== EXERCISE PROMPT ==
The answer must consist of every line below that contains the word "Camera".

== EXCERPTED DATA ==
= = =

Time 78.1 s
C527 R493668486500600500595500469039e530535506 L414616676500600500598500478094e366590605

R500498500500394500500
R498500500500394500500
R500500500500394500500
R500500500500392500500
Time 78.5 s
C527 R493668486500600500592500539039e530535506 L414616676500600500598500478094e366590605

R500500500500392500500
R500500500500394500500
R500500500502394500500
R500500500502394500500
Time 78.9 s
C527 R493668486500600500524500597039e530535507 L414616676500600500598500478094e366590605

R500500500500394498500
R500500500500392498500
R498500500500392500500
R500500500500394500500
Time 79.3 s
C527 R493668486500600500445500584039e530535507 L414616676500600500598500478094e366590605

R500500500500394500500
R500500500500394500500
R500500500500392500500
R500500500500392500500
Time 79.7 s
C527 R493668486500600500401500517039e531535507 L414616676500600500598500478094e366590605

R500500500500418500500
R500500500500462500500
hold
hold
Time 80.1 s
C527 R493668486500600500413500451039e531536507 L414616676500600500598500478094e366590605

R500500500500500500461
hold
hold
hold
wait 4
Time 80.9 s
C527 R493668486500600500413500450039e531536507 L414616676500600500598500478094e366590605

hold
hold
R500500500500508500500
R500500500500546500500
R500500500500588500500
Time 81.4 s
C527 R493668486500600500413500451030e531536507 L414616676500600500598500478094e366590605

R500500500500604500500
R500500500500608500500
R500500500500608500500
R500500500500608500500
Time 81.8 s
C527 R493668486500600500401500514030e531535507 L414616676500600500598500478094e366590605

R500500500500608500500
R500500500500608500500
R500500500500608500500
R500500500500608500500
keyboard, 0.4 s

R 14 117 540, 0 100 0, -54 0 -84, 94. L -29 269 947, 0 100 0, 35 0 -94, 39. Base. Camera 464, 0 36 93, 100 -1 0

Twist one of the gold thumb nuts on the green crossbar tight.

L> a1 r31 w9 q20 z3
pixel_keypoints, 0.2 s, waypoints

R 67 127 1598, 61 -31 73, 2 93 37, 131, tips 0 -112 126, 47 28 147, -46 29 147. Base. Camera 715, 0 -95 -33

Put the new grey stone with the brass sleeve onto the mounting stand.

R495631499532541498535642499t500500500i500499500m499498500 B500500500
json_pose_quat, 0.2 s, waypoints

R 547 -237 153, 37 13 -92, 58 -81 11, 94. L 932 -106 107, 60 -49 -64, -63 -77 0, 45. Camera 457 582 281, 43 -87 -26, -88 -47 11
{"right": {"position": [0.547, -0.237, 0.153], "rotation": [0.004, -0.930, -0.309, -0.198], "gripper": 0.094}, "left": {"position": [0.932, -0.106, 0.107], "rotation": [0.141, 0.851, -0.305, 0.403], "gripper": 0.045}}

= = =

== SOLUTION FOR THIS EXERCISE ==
R 14 117 540, 0 100 0, -54 0 -84, 94. L -29 269 947, 0 100 0, 35 0 -94, 39. Base. Camera 464, 0 36 93, 100 -1 0
R 67 127 1598, 61 -31 73, 2 93 37, 131, tips 0 -112 126, 47 28 147, -46 29 147. Base. Camera 715, 0 -95 -33
R 547 -237 153, 37 13 -92, 58 -81 11, 94. L 932 -106 107, 60 -49 -64, -63 -77 0, 45. Camera 457 582 281, 43 -87 -26, -88 -47 11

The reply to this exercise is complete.